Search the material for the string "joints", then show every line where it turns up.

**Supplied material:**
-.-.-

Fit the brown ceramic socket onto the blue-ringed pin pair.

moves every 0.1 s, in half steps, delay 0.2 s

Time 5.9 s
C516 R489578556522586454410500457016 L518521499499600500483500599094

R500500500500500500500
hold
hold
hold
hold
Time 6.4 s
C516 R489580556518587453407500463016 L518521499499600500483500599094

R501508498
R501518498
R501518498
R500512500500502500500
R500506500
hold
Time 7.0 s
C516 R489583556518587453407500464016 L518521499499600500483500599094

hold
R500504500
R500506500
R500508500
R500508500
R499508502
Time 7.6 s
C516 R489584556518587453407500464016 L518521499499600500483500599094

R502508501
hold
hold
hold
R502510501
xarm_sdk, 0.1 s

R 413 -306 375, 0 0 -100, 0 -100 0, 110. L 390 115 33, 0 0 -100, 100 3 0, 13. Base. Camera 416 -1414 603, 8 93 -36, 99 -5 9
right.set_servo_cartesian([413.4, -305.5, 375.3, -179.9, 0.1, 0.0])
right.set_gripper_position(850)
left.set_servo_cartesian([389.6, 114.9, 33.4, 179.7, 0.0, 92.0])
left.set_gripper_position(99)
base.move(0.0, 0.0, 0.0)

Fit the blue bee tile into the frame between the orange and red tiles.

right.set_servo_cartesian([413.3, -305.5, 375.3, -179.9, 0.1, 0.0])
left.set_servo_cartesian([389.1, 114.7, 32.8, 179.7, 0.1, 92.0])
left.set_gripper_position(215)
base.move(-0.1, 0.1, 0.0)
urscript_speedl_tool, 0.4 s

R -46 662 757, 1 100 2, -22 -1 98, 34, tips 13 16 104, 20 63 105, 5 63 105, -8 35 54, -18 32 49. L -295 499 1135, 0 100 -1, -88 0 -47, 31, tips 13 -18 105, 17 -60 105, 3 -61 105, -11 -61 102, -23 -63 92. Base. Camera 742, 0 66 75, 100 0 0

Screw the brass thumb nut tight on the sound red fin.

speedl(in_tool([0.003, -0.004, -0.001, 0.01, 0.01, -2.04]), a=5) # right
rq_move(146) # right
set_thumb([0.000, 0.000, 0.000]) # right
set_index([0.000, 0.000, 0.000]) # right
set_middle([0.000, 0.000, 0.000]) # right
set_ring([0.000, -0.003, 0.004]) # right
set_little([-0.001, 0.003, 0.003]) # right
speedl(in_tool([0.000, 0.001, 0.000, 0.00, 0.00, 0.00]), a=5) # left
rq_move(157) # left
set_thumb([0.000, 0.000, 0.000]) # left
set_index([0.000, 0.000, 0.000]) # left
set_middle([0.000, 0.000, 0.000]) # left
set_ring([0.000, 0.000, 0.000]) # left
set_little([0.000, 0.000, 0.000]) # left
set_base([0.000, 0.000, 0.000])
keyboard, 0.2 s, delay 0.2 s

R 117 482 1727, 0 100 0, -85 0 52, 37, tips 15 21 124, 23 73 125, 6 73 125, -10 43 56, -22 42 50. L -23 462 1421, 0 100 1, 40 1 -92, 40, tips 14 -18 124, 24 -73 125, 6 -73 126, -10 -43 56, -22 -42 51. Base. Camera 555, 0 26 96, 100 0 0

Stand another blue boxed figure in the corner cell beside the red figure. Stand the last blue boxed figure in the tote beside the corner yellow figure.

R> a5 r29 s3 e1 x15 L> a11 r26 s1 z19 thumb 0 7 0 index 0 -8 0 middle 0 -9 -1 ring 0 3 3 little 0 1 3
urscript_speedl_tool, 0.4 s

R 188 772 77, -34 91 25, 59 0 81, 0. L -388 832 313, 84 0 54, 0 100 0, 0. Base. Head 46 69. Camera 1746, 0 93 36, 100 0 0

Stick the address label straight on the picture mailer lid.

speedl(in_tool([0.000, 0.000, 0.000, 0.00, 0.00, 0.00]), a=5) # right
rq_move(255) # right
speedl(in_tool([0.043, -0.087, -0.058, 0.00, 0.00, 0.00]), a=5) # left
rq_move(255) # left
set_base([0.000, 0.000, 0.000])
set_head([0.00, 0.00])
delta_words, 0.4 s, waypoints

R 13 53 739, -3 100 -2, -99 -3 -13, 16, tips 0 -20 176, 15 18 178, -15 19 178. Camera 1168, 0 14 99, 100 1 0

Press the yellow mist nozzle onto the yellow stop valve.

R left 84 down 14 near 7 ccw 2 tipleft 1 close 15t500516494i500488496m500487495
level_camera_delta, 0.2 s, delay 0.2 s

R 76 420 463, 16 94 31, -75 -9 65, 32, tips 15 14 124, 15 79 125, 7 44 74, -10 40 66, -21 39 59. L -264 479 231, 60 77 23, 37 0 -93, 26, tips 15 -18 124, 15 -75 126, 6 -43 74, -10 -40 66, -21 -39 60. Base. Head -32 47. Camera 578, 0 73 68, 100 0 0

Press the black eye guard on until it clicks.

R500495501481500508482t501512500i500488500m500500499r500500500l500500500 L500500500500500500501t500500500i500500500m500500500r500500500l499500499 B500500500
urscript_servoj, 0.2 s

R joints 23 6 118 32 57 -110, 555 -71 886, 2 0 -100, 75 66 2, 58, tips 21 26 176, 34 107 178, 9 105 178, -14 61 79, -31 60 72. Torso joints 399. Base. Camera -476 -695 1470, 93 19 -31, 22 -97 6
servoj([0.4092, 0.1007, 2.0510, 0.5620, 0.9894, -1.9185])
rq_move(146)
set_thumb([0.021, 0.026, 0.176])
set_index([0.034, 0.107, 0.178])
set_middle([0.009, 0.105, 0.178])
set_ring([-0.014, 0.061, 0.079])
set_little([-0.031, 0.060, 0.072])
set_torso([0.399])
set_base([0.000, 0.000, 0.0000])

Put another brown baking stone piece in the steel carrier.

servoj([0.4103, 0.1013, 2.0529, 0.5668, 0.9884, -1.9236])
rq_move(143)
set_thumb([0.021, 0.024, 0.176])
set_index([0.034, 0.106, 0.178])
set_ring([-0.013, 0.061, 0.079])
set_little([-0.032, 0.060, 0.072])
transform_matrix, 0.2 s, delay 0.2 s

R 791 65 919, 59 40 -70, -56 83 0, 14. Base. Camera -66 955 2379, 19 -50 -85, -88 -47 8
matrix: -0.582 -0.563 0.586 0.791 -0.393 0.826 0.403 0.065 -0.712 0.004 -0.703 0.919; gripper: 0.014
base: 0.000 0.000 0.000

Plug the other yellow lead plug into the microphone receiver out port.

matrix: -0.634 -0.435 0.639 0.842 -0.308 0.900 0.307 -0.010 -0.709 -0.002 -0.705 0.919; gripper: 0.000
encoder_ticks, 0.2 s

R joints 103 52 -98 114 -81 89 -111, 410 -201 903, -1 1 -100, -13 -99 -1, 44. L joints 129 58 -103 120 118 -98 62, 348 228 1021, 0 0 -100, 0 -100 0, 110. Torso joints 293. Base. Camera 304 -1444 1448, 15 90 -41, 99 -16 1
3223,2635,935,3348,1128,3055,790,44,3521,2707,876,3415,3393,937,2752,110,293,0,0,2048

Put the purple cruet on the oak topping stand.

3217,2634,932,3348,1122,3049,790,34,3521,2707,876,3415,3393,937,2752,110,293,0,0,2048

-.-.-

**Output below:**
R joints 23 6 118 32 57 -110, 555 -71 886, 2 0 -100, 75 66 2, 58, tips 21 26 176, 34 107 178, 9 105 178, -14 61 79, -31 60 72. Torso joints 399. Base. Camera -476 -695 1470, 93 19 -31, 22 -97 6
R joints 103 52 -98 114 -81 89 -111, 410 -201 903, -1 1 -100, -13 -99 -1, 44. L joints 129 58 -103 120 118 -98 62, 348 228 1021, 0 0 -100, 0 -100 0, 110. Torso joints 293. Base. Camera 304 -1444 1448, 15 90 -41, 99 -16 1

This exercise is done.